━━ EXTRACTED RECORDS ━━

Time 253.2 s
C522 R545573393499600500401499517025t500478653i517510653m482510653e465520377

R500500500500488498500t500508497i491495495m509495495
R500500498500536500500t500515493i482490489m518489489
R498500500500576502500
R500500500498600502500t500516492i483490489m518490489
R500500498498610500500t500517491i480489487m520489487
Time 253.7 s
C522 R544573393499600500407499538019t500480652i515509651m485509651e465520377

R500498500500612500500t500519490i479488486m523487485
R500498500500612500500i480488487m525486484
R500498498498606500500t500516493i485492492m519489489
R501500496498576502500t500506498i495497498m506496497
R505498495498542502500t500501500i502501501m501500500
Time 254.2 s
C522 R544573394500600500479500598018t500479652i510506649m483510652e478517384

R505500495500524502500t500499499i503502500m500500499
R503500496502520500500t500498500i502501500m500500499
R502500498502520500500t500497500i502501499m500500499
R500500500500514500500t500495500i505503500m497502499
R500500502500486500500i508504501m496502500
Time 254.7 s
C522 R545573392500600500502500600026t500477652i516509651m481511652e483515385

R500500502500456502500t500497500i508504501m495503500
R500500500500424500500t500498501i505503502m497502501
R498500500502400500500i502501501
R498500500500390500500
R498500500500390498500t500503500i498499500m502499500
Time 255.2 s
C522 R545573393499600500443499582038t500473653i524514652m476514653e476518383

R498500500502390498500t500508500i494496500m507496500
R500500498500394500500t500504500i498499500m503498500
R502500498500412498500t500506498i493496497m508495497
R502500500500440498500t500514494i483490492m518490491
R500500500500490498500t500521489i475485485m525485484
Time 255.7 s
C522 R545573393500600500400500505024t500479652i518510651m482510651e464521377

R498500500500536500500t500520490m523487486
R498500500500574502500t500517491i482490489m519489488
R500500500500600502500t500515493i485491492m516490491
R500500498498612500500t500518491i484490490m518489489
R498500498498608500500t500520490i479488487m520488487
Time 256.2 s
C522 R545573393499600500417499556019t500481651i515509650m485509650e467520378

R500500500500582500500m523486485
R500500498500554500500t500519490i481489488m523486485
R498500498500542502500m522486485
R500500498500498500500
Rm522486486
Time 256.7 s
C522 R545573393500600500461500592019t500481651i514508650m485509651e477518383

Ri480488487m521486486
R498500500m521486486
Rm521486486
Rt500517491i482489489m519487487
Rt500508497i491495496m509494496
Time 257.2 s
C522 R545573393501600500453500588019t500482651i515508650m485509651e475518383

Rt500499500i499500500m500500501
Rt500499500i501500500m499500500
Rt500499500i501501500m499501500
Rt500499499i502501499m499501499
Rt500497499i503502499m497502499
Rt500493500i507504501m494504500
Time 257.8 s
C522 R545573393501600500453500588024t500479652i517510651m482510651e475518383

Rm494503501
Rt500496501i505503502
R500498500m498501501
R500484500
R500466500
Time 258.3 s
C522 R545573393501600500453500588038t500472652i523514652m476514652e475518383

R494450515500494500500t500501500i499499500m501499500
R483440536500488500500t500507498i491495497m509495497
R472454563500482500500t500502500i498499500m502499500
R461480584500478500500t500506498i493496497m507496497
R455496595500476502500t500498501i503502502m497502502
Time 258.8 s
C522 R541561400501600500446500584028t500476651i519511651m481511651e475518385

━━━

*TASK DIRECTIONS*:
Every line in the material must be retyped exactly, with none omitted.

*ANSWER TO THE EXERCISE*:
Time 253.2 s
C522 R545573393499600500401499517025t500478653i517510653m482510653e465520377

R500500500500488498500t500508497i491495495m509495495
R500500498500536500500t500515493i482490489m518489489
R498500500500576502500
R500500500498600502500t500516492i483490489m518490489
R500500498498610500500t500517491i480489487m520489487
Time 253.7 s
C522 R544573393499600500407499538019t500480652i515509651m485509651e465520377

R500498500500612500500t500519490i479488486m523487485
R500498500500612500500i480488487m525486484
R500498498498606500500t500516493i485492492m519489489
R501500496498576502500t500506498i495497498m506496497
R505498495498542502500t500501500i502501501m501500500
Time 254.2 s
C522 R544573394500600500479500598018t500479652i510506649m483510652e478517384

R505500495500524502500t500499499i503502500m500500499
R503500496502520500500t500498500i502501500m500500499
R502500498502520500500t500497500i502501499m500500499
R500500500500514500500t500495500i505503500m497502499
R500500502500486500500i508504501m496502500
Time 254.7 s
C522 R545573392500600500502500600026t500477652i516509651m481511652e483515385

R500500502500456502500t500497500i508504501m495503500
R500500500500424500500t500498501i505503502m497502501
R498500500502400500500i502501501
R498500500500390500500
R498500500500390498500t500503500i498499500m502499500
Time 255.2 s
C522 R545573393499600500443499582038t500473653i524514652m476514653e476518383

R498500500502390498500t500508500i494496500m507496500
R500500498500394500500t500504500i498499500m503498500
R502500498500412498500t500506498i493496497m508495497
R502500500500440498500t500514494i483490492m518490491
R500500500500490498500t500521489i475485485m525485484
Time 255.7 s
C522 R545573393500600500400500505024t500479652i518510651m482510651e464521377

R498500500500536500500t500520490m523487486
R498500500500574502500t500517491i482490489m519489488
R500500500500600502500t500515493i485491492m516490491
R500500498498612500500t500518491i484490490m518489489
R498500498498608500500t500520490i479488487m520488487
Time 256.2 s
C522 R545573393499600500417499556019t500481651i515509650m485509650e467520378

R500500500500582500500m523486485
R500500498500554500500t500519490i481489488m523486485
R498500498500542502500m522486485
R500500498500498500500
Rm522486486
Time 256.7 s
C522 R545573393500600500461500592019t500481651i514508650m485509651e477518383

Ri480488487m521486486
R498500500m521486486
Rm521486486
Rt500517491i482489489m519487487
Rt500508497i491495496m509494496
Time 257.2 s
C522 R545573393501600500453500588019t500482651i515508650m485509651e475518383

Rt500499500i499500500m500500501
Rt500499500i501500500m499500500
Rt500499500i501501500m499501500
Rt500499499i502501499m499501499
Rt500497499i503502499m497502499
Rt500493500i507504501m494504500
Time 257.8 s
C522 R545573393501600500453500588024t500479652i517510651m482510651e475518383

Rm494503501
Rt500496501i505503502
R500498500m498501501
R500484500
R500466500
Time 258.3 s
C522 R545573393501600500453500588038t500472652i523514652m476514652e475518383

R494450515500494500500t500501500i499499500m501499500
R483440536500488500500t500507498i491495497m509495497
R472454563500482500500t500502500i498499500m502499500
R461480584500478500500t500506498i493496497m507496497
R455496595500476502500t500498501i503502502m497502502
Time 258.8 s
C522 R541561400501600500446500584028t500476651i519511651m481511651e475518385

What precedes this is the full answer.